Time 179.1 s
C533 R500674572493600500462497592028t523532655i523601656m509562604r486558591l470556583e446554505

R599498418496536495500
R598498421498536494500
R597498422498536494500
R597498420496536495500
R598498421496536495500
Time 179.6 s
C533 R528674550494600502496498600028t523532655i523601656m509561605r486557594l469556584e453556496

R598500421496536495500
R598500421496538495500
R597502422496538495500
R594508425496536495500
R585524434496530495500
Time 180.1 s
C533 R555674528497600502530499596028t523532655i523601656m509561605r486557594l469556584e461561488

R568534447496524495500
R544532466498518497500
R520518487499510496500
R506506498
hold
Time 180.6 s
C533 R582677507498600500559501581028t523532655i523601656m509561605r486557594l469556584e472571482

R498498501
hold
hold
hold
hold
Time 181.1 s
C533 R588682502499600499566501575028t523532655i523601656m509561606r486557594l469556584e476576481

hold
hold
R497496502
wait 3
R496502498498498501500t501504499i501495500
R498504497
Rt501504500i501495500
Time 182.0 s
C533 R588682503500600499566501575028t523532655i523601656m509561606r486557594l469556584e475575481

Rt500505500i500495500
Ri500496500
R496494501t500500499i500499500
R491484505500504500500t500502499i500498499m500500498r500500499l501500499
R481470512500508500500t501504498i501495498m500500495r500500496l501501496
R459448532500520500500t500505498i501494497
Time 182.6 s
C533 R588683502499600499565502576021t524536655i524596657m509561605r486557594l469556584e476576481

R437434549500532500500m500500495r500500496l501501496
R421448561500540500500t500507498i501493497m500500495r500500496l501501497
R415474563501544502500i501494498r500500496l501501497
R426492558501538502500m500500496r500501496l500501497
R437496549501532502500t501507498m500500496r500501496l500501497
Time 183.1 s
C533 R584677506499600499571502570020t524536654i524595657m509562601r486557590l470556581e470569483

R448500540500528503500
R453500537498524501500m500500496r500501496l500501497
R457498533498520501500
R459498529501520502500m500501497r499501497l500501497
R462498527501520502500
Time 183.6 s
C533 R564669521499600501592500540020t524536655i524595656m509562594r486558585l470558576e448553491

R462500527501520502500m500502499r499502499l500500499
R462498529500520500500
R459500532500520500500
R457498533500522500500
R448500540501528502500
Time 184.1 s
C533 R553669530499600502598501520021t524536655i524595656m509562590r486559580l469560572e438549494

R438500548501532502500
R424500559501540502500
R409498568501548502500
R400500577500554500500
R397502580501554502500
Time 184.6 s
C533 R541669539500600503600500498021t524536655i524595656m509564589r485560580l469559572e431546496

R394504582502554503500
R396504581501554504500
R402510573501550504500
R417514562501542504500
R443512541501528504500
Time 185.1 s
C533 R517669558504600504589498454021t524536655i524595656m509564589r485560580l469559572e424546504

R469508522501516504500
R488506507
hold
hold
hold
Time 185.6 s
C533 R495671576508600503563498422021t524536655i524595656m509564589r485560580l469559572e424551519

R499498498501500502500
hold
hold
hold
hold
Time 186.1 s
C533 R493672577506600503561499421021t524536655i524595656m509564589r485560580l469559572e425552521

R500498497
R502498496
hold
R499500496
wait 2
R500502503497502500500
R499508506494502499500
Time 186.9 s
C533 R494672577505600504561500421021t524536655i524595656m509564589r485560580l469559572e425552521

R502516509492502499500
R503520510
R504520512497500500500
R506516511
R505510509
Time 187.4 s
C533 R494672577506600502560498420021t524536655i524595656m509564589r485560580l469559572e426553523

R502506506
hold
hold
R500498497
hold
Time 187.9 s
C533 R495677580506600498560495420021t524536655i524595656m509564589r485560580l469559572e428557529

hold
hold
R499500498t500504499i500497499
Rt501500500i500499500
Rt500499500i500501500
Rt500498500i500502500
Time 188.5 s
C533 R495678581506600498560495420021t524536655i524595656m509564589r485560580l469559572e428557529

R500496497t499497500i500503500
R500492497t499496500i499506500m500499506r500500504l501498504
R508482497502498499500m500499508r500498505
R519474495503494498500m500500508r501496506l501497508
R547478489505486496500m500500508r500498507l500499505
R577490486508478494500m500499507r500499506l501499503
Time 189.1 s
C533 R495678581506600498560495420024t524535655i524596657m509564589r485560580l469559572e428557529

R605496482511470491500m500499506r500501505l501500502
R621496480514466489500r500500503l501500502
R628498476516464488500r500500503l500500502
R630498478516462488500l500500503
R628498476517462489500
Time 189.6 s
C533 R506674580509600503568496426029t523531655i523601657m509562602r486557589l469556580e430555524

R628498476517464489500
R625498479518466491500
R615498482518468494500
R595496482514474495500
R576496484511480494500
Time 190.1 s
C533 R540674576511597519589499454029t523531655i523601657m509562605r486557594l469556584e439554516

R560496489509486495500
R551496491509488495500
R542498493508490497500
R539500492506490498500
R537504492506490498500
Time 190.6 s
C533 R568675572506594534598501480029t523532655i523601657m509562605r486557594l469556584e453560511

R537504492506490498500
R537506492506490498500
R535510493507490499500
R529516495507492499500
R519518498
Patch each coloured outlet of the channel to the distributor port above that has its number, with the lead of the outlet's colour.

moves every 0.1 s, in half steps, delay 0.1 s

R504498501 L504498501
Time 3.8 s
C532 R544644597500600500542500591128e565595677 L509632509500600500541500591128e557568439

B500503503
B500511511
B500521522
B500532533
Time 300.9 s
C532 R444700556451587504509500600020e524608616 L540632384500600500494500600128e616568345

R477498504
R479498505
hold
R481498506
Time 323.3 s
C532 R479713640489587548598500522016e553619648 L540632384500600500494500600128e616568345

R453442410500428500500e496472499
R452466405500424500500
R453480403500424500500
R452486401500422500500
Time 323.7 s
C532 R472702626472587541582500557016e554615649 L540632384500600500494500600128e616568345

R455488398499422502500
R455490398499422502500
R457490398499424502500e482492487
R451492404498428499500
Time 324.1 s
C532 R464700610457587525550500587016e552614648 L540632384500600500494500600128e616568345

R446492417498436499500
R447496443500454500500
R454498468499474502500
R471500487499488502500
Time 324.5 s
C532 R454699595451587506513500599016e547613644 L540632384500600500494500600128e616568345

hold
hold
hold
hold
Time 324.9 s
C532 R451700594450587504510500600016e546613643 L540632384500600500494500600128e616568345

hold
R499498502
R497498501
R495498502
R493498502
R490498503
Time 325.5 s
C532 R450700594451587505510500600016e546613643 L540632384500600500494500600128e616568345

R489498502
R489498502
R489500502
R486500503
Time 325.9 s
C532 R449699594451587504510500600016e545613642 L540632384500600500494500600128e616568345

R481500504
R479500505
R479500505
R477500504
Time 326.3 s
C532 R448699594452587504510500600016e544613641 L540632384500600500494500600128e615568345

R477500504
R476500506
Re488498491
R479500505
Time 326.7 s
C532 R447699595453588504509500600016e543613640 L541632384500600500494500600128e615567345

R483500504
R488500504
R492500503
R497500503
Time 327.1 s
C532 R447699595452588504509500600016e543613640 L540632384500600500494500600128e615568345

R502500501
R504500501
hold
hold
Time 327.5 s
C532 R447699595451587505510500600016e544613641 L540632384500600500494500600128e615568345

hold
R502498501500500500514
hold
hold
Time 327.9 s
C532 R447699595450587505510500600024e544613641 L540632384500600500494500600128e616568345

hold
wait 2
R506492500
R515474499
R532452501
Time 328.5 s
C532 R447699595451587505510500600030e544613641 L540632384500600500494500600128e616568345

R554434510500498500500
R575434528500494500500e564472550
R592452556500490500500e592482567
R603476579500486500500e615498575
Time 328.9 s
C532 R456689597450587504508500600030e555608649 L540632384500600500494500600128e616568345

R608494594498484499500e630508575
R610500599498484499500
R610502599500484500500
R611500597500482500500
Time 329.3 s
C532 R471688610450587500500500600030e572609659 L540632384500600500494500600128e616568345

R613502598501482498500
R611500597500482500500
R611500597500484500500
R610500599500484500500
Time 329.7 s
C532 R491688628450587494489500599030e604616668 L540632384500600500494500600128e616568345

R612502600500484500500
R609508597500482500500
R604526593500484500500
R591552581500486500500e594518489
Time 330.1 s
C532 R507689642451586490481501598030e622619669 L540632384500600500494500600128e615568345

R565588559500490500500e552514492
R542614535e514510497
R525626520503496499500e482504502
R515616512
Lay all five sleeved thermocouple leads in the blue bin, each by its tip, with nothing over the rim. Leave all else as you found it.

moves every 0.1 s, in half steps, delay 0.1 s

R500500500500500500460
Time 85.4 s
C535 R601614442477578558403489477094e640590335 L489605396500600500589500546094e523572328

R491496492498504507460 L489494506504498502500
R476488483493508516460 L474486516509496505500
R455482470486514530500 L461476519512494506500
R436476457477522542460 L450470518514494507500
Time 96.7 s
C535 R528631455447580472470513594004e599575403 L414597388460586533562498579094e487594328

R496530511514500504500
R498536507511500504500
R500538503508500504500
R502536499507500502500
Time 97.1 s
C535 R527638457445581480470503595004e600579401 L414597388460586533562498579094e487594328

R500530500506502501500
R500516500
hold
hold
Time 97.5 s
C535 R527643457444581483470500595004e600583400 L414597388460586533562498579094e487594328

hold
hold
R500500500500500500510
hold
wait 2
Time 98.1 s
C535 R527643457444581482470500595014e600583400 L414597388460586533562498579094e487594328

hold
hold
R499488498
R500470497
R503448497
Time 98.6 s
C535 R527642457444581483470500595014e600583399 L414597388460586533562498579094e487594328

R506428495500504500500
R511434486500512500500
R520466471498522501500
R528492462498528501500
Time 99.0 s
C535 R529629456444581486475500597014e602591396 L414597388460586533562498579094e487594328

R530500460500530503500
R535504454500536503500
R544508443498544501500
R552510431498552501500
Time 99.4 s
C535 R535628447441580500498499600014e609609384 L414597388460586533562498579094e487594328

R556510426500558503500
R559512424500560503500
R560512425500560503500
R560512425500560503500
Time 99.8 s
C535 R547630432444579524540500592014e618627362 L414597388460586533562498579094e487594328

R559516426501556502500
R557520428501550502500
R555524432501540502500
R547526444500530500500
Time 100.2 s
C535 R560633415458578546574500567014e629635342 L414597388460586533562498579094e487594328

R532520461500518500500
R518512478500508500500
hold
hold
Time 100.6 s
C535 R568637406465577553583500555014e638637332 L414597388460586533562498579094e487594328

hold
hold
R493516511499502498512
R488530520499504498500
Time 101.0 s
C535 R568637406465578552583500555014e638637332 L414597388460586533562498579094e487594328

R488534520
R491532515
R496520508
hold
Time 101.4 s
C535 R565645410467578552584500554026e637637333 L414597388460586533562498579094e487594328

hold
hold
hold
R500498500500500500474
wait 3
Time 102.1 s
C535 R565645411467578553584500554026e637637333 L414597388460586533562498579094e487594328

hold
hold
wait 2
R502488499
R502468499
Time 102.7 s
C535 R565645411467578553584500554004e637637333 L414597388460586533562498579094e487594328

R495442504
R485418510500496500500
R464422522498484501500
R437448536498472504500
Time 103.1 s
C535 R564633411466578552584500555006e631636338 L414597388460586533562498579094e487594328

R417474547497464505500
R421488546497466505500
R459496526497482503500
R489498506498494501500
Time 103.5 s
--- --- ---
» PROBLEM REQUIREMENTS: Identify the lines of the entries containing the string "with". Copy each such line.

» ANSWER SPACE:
Patch each coloured outlet of the channel to the distributor port above that has its number, with the lead of the outlet's colour.
Lay all five sleeved thermocouple leads in the blue bin, each by its tip, with nothing over the rim. Leave all else as you found it.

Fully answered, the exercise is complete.